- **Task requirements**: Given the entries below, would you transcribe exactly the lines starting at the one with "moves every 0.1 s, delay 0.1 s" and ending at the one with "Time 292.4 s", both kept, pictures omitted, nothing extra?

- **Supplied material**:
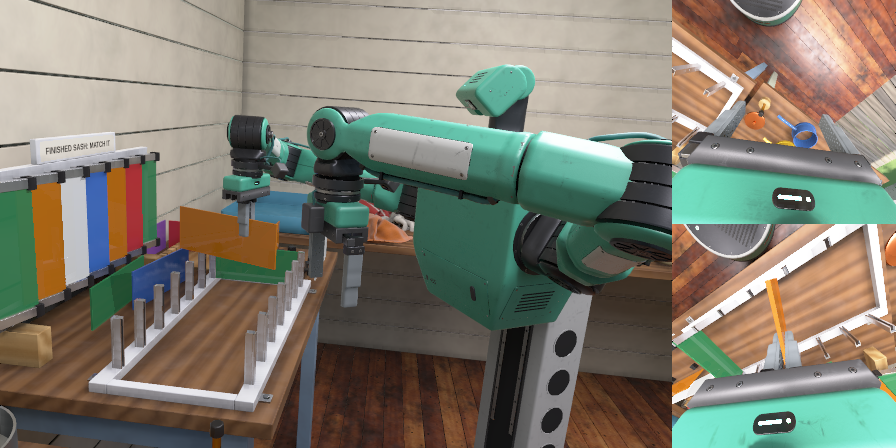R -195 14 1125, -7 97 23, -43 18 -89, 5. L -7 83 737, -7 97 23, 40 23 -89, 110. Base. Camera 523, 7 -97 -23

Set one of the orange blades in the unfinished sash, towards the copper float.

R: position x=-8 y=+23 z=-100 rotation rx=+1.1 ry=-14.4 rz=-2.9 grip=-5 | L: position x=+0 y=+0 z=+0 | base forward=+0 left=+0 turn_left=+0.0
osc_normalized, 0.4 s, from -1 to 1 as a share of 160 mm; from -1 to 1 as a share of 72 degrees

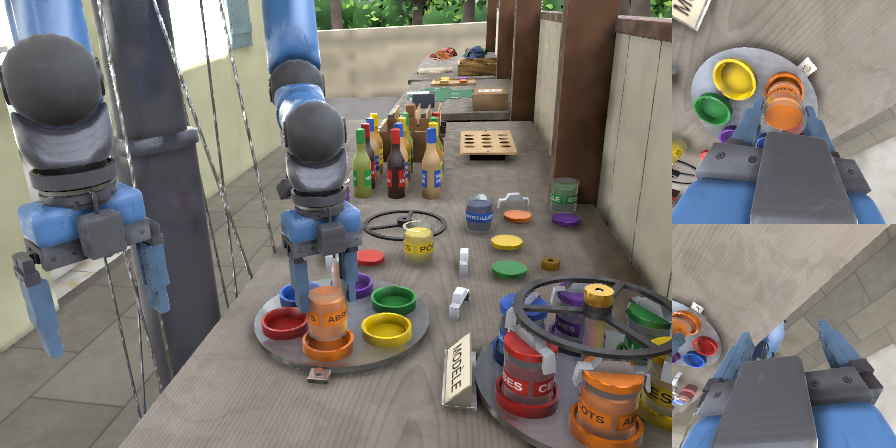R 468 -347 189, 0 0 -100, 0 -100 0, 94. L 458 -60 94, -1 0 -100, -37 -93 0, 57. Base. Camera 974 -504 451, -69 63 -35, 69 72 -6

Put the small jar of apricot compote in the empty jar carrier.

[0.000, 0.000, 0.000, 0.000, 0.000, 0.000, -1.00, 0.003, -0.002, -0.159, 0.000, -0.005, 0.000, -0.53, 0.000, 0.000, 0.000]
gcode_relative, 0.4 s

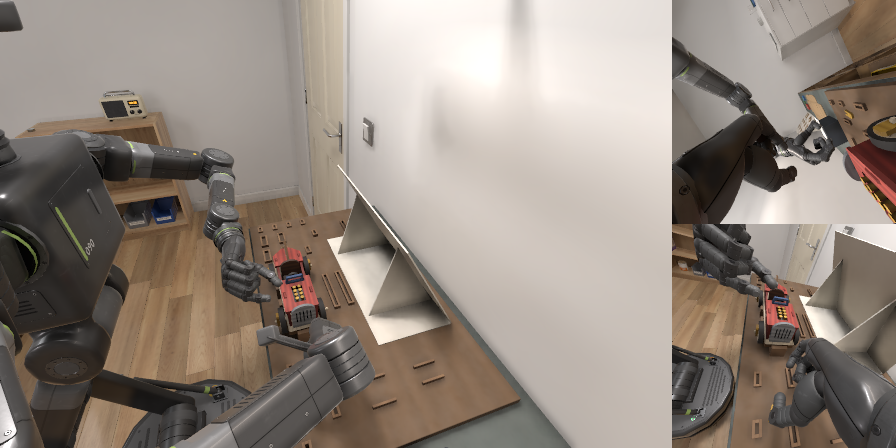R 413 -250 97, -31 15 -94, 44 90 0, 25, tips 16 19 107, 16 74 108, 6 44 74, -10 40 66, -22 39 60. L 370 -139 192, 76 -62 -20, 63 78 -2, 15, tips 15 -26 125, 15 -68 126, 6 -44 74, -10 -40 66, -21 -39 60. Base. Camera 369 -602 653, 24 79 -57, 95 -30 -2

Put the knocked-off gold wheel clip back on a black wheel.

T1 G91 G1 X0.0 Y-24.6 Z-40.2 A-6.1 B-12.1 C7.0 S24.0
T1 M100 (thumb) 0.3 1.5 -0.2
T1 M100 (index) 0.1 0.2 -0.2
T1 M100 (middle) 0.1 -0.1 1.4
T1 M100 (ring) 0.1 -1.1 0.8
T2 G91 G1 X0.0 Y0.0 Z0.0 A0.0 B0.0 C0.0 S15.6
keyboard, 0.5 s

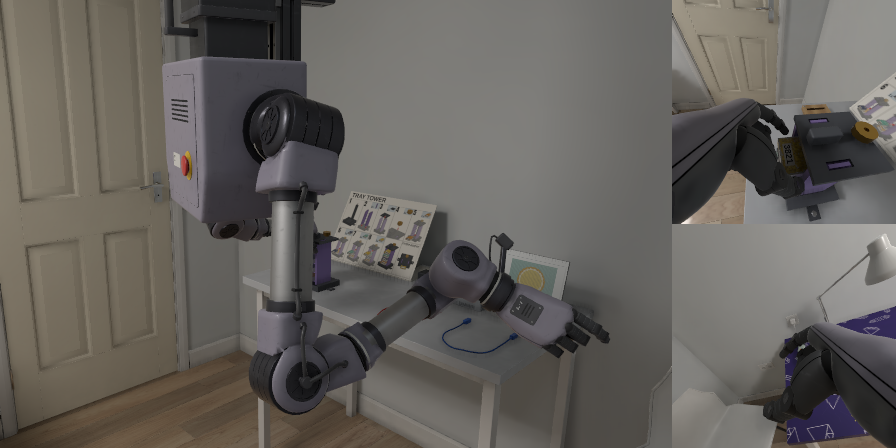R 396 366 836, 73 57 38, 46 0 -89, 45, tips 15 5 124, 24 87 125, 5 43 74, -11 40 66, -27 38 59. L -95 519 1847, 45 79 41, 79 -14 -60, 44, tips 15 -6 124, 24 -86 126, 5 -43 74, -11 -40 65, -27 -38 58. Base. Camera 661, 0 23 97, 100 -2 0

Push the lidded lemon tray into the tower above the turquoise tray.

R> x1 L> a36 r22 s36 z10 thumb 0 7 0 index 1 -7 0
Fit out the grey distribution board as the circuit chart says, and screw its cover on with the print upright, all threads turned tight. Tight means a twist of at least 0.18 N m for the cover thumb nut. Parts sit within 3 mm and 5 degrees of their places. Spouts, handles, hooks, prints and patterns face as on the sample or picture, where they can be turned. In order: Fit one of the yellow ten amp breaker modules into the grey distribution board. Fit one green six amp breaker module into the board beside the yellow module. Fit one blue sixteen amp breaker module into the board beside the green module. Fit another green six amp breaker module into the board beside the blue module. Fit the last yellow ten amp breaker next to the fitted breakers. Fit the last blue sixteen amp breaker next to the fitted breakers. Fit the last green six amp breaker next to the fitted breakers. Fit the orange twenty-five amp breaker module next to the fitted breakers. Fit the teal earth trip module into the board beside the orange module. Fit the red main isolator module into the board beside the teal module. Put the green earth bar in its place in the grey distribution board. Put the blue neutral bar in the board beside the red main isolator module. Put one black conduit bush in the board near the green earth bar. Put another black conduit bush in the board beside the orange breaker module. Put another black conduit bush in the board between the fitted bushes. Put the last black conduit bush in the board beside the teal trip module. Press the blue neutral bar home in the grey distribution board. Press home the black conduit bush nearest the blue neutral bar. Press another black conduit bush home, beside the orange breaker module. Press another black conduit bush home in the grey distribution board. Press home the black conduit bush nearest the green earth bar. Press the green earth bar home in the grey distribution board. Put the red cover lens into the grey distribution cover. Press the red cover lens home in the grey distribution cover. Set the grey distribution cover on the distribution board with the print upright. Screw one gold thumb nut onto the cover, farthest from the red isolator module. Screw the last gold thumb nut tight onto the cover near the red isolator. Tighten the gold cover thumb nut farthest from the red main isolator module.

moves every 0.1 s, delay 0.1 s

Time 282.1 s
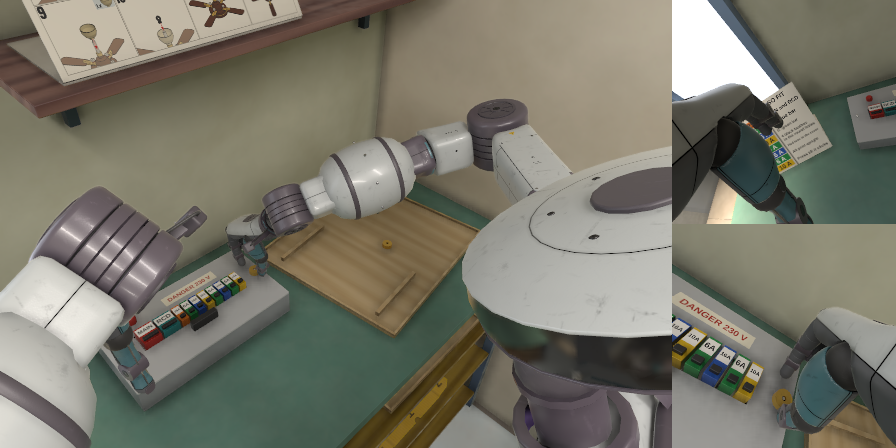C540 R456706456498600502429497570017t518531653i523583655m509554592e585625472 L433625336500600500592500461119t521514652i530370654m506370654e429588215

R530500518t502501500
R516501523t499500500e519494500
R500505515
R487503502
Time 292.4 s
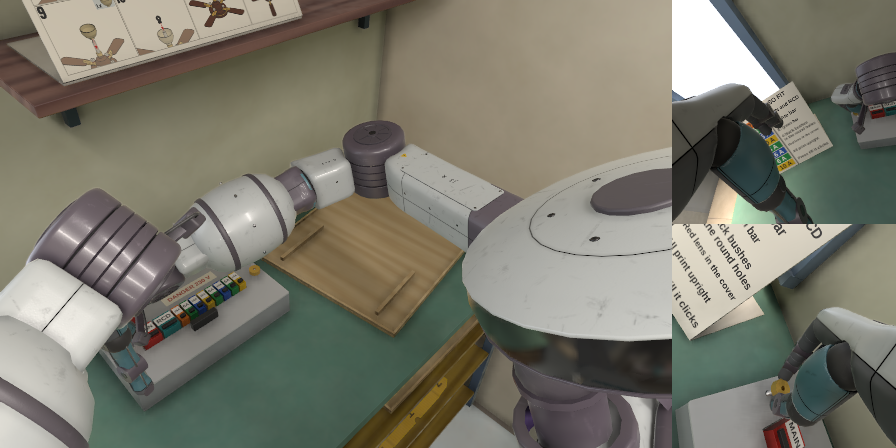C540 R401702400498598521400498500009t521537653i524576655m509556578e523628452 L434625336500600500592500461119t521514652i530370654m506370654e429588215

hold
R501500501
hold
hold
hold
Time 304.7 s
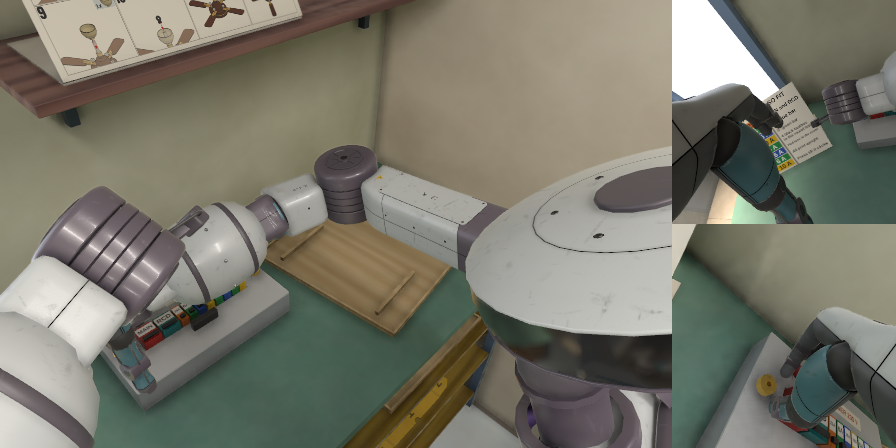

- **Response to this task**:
moves every 0.1 s, delay 0.1 s

Time 282.1 s
C540 R456706456498600502429497570017t518531653i523583655m509554592e585625472 L433625336500600500592500461119t521514652i530370654m506370654e429588215

R530500518t502501500
R516501523t499500500e519494500
R500505515
R487503502
Time 292.4 s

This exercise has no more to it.